Grandson Jake cut our holiday tree for us again and helped me decorate.  It is a bit of a Charlie Brown tree, a wild tree cut from the forest, but it is the fun of going out and getting it and dragging it up to the house that makes it special.  We've already spotted a new stand of moderate-sized trees for next year.

Granddaughter Gigi will be here with mom Kolya for our early Xmas on the 22nd, as will be the rest of the family.  I'll get to enjoy 13-month-old Gigi for 2 whole days!

Have a blessed, healthy, contented, friend-filled holiday everyone.  Back to art soon....

Thursday, December 1, 2011

Clocks and looms....

We've been blessed with glorious sunshine for much of the past few weeks, very unusual for us this time of year when the rain, clouds and darkness normally descend for weeks on end.  It has made my usual seasonal depression lift and for me to face the days with energy and excitement.  Scrubbing decks, moving firewood, working in the studio, cleaning out more of the garden, cleaning off the driveway...all have seemed doable and have been done.

One thing I have noticed is that when the low winter sun is shining directly in the windows, every piece of dust, every fingerprint, every cat hair shows up on the furniture, on the tables and counters and floor.  Housecleaning has seldom risen above the lower rungs of my priorities list (although I love a clean house, I don't want to be the one doing it all), so the newly visible neglect has made me do more cleaning than normal too.

December 1st marks my oldest daughter's birthday as well as letting me know that solstice is just 3 short weeks away!  Then the days begin to get longer....Such a relief.  At times, I feel like a primitive person must have felt who perhaps did not understand the cycle of the seasons and did not know that spring would return.
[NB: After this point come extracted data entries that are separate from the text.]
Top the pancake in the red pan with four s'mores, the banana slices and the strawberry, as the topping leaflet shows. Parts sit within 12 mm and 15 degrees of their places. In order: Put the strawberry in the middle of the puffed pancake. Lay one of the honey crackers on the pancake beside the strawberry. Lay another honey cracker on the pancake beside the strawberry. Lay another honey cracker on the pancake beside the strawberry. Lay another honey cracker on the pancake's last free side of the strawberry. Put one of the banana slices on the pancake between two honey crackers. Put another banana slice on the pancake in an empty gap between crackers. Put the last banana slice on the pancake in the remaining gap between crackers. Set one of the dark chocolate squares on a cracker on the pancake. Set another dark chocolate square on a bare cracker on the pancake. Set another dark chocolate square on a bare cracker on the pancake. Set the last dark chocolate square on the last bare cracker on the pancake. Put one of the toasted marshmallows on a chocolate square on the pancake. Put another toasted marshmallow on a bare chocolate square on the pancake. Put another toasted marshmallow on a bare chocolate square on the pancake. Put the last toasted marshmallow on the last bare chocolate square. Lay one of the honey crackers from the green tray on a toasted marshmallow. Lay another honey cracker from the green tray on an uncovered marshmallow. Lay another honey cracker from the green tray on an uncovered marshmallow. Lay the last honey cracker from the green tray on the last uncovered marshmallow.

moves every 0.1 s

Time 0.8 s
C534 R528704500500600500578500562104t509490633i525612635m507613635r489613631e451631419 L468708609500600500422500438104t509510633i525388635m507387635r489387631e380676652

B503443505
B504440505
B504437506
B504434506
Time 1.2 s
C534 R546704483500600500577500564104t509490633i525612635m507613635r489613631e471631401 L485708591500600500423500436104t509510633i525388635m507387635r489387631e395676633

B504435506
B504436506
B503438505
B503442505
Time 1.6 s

Anyway, I have made some time in the studio and here's what's new.
Oops, I should have rotated this I guess, but you get the picture (no pun intended).  Remember the large clock face I picked up at the bins a month or so ago...about 15" across.  It is replica, a paper face mounted on wood, but with all the appropriate crackling and scratching one might expect on a really old clock face.  The dark part is part of resin clock with Roman numerals on it.  I used the other part of it in a work that I sold...and I cannot now remember the title.  At this point, I have just fastened the rusty metal bar to the clock with bolts.
 Here it is, right side up.  I still haven't decided how to attach the dark, Roman numeral part of it.  On top of the rusty metal piece, you will see a wooden part from a cuckoo clock that also came from the bins, and on the left, an old camera bellows I purchased from friend Tabor (and which is very hard to use because I like it so much!).
 In this detail shot, you can see a tiny cuckoo (from the same clock) that I attached to the bellows.  Now to figure out how to put it all together and what to put inside that inviting space inside the bellows.
 Months ago, I picked up this very old, hand carved loom piece (just the wooden parts without all the other stuff) at the bins.  This is the start I am finally making.  Oh my, there are those little black plastic finials (thanks, Su...again) fastened on, and that metal curlique I got at my last bins trip seemed just perfect to attach to the bottom (I drilled holes in the wood and wired it on from the back), which I realized the second I got it home and in the studio.  Now what?
I found the old wooden oval while rummaging around in the old studio one day.  Finally, it seems like this is the place for it.  And then we'll see where this all goes....

Oh my, giveaway time again too.  Will pick a name and a prize and post that tomorrow, I hope.